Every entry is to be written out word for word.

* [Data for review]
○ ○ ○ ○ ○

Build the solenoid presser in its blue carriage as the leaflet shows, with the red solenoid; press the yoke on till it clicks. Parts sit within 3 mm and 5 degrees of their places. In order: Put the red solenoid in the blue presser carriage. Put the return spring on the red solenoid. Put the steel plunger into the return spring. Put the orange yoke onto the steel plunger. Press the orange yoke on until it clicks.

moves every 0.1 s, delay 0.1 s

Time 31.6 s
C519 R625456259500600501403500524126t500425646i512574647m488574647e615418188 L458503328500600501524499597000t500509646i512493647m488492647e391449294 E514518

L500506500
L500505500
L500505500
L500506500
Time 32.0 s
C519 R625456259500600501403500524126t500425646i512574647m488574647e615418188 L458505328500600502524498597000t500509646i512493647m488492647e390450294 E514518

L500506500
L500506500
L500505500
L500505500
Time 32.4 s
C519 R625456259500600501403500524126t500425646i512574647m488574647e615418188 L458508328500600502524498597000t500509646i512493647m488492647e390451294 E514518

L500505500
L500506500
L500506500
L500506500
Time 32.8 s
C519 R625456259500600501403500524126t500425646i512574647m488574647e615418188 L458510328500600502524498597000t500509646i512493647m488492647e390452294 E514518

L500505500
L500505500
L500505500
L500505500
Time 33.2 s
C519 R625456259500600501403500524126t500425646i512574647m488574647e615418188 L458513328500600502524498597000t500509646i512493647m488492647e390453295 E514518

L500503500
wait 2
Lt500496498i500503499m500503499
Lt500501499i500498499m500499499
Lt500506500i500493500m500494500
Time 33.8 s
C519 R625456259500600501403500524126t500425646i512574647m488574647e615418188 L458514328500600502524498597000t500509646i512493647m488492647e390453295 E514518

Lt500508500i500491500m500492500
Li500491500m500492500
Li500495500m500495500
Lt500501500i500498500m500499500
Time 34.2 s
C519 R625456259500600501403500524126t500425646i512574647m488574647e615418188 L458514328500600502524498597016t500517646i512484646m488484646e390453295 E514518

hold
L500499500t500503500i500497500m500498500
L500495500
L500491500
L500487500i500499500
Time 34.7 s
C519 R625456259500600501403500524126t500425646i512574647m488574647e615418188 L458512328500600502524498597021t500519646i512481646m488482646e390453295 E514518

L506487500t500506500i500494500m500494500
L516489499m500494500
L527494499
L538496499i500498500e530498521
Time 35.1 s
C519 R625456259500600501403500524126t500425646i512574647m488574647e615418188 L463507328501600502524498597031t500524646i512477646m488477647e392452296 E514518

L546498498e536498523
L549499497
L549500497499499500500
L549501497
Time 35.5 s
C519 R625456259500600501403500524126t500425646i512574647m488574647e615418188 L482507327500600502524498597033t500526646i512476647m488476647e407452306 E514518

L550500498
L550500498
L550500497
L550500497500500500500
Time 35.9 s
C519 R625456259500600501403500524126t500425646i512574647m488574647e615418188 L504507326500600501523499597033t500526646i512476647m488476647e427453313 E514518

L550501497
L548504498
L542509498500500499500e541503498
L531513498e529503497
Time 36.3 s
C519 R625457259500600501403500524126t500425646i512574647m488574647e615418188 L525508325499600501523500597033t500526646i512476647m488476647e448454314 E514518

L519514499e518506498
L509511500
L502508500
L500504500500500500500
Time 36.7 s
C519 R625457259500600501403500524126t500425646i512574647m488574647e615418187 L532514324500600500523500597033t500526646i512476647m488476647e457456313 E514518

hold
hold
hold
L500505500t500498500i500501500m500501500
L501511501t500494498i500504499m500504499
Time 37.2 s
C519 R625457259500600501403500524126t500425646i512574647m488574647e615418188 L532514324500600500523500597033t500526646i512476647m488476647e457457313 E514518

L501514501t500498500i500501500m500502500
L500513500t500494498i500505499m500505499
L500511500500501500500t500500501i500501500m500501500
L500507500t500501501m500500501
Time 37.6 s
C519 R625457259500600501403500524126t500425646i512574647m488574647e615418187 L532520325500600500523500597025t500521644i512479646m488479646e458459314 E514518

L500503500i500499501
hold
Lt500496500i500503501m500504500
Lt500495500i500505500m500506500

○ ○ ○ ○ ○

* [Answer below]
Build the solenoid presser in its blue carriage as the leaflet shows, with the red solenoid; press the yoke on till it clicks. Parts sit within 3 mm and 5 degrees of their places. In order: Put the red solenoid in the blue presser carriage. Put the return spring on the red solenoid. Put the steel plunger into the return spring. Put the orange yoke onto the steel plunger. Press the orange yoke on until it clicks.

moves every 0.1 s, delay 0.1 s

Time 31.6 s
C519 R625456259500600501403500524126t500425646i512574647m488574647e615418188 L458503328500600501524499597000t500509646i512493647m488492647e391449294 E514518

L500506500
L500505500
L500505500
L500506500
Time 32.0 s
C519 R625456259500600501403500524126t500425646i512574647m488574647e615418188 L458505328500600502524498597000t500509646i512493647m488492647e390450294 E514518

L500506500
L500506500
L500505500
L500505500
Time 32.4 s
C519 R625456259500600501403500524126t500425646i512574647m488574647e615418188 L458508328500600502524498597000t500509646i512493647m488492647e390451294 E514518

L500505500
L500506500
L500506500
L500506500
Time 32.8 s
C519 R625456259500600501403500524126t500425646i512574647m488574647e615418188 L458510328500600502524498597000t500509646i512493647m488492647e390452294 E514518

L500505500
L500505500
L500505500
L500505500
Time 33.2 s
C519 R625456259500600501403500524126t500425646i512574647m488574647e615418188 L458513328500600502524498597000t500509646i512493647m488492647e390453295 E514518

L500503500
wait 2
Lt500496498i500503499m500503499
Lt500501499i500498499m500499499
Lt500506500i500493500m500494500
Time 33.8 s
C519 R625456259500600501403500524126t500425646i512574647m488574647e615418188 L458514328500600502524498597000t500509646i512493647m488492647e390453295 E514518

Lt500508500i500491500m500492500
Li500491500m500492500
Li500495500m500495500
Lt500501500i500498500m500499500
Time 34.2 s
C519 R625456259500600501403500524126t500425646i512574647m488574647e615418188 L458514328500600502524498597016t500517646i512484646m488484646e390453295 E514518

hold
L500499500t500503500i500497500m500498500
L500495500
L500491500
L500487500i500499500
Time 34.7 s
C519 R625456259500600501403500524126t500425646i512574647m488574647e615418188 L458512328500600502524498597021t500519646i512481646m488482646e390453295 E514518

L506487500t500506500i500494500m500494500
L516489499m500494500
L527494499
L538496499i500498500e530498521
Time 35.1 s
C519 R625456259500600501403500524126t500425646i512574647m488574647e615418188 L463507328501600502524498597031t500524646i512477646m488477647e392452296 E514518

L546498498e536498523
L549499497
L549500497499499500500
L549501497
Time 35.5 s
C519 R625456259500600501403500524126t500425646i512574647m488574647e615418188 L482507327500600502524498597033t500526646i512476647m488476647e407452306 E514518

L550500498
L550500498
L550500497
L550500497500500500500
Time 35.9 s
C519 R625456259500600501403500524126t500425646i512574647m488574647e615418188 L504507326500600501523499597033t500526646i512476647m488476647e427453313 E514518

L550501497
L548504498
L542509498500500499500e541503498
L531513498e529503497
Time 36.3 s
C519 R625457259500600501403500524126t500425646i512574647m488574647e615418188 L525508325499600501523500597033t500526646i512476647m488476647e448454314 E514518

L519514499e518506498
L509511500
L502508500
L500504500500500500500
Time 36.7 s
C519 R625457259500600501403500524126t500425646i512574647m488574647e615418187 L532514324500600500523500597033t500526646i512476647m488476647e457456313 E514518

hold
hold
hold
L500505500t500498500i500501500m500501500
L501511501t500494498i500504499m500504499
Time 37.2 s
C519 R625457259500600501403500524126t500425646i512574647m488574647e615418188 L532514324500600500523500597033t500526646i512476647m488476647e457457313 E514518

L501514501t500498500i500501500m500502500
L500513500t500494498i500505499m500505499
L500511500500501500500t500500501i500501500m500501500
L500507500t500501501m500500501
Time 37.6 s
C519 R625457259500600501403500524126t500425646i512574647m488574647e615418187 L532520325500600500523500597025t500521644i512479646m488479646e458459314 E514518

L500503500i500499501
hold
Lt500496500i500503501m500504500
Lt500495500i500505500m500506500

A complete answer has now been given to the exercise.